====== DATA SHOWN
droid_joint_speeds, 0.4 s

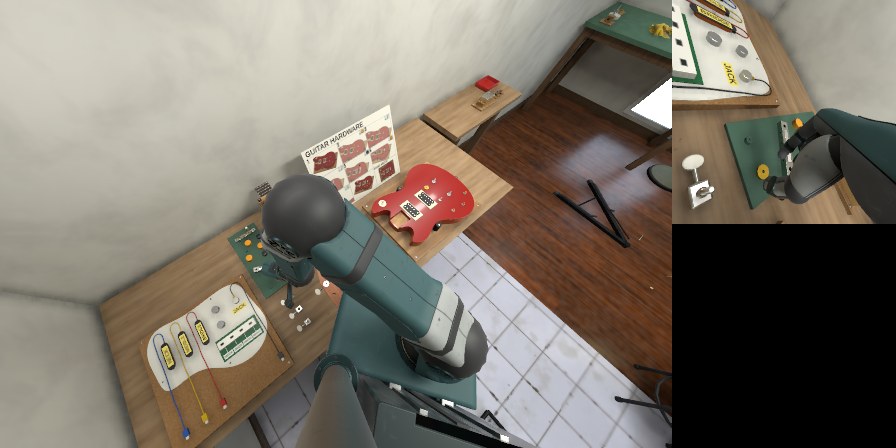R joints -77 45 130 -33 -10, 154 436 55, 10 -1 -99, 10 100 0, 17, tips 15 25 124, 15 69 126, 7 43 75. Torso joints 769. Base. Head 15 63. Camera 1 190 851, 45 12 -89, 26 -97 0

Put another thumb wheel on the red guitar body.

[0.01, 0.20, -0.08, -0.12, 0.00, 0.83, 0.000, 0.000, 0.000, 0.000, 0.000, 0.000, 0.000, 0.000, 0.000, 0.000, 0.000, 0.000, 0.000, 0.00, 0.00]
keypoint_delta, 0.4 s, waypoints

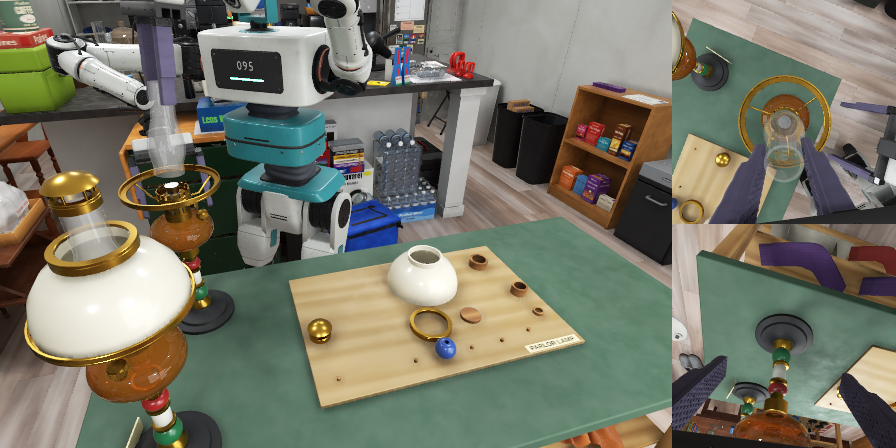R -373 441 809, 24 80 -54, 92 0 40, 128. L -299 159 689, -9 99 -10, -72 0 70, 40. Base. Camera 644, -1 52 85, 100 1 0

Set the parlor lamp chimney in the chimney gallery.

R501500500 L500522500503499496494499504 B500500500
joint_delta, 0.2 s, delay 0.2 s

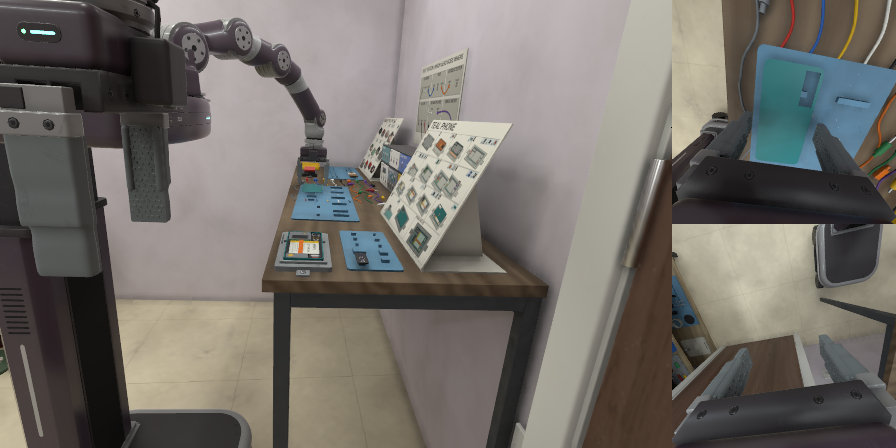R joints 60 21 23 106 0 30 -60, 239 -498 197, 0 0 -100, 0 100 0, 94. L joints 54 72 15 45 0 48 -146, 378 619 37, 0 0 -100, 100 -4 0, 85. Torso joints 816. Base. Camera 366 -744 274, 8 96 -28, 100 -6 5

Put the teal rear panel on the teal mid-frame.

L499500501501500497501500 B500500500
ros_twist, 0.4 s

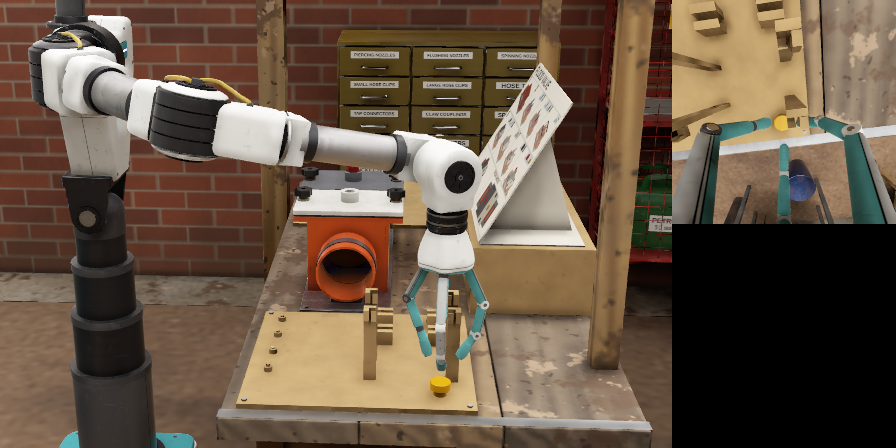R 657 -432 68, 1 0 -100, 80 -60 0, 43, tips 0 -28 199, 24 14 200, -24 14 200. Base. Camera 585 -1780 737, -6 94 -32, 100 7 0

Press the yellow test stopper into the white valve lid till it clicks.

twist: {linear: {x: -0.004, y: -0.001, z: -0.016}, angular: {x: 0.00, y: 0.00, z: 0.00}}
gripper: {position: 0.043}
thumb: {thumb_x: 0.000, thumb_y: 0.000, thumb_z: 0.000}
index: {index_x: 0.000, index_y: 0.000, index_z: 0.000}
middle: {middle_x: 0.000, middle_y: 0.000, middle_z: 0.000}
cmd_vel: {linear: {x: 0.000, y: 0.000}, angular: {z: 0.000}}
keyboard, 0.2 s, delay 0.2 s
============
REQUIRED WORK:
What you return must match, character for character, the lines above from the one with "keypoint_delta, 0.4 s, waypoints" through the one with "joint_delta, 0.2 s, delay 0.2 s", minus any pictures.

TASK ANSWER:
keypoint_delta, 0.4 s, waypoints

R -373 441 809, 24 80 -54, 92 0 40, 128. L -299 159 689, -9 99 -10, -72 0 70, 40. Base. Camera 644, -1 52 85, 100 1 0

Set the parlor lamp chimney in the chimney gallery.

R501500500 L500522500503499496494499504 B500500500
joint_delta, 0.2 s, delay 0.2 s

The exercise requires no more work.